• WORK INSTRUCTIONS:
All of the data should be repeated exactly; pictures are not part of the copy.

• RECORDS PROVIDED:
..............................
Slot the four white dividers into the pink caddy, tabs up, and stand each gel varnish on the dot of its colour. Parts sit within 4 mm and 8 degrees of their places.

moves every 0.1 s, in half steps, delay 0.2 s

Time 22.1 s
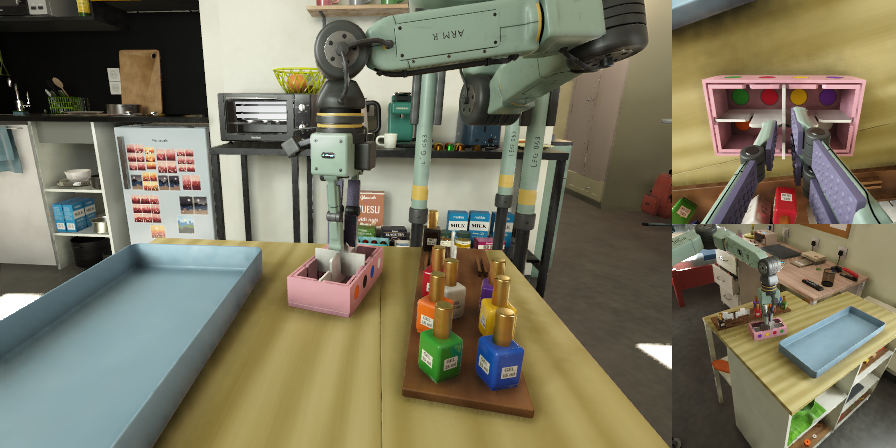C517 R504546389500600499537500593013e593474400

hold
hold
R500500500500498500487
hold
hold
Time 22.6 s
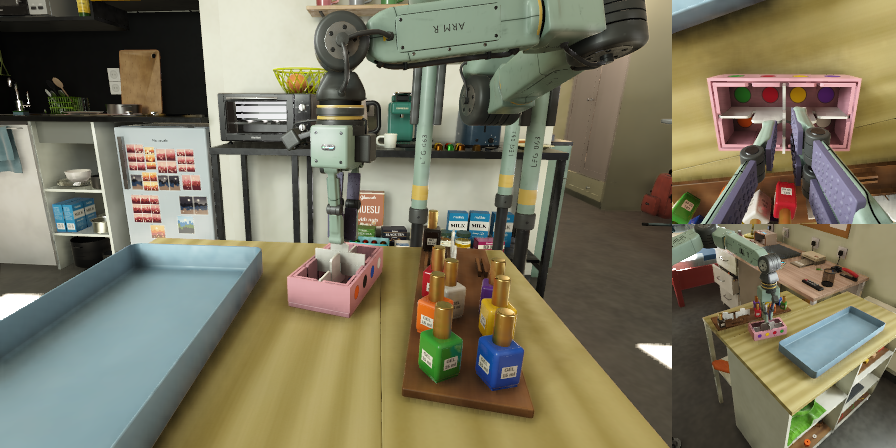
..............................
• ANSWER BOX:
Slot the four white dividers into the pink caddy, tabs up, and stand each gel varnish on the dot of its colour. Parts sit within 4 mm and 8 degrees of their places.

moves every 0.1 s, in half steps, delay 0.2 s

Time 22.1 s
C517 R504546389500600499537500593013e593474400

hold
hold
R500500500500498500487
hold
hold
Time 22.6 s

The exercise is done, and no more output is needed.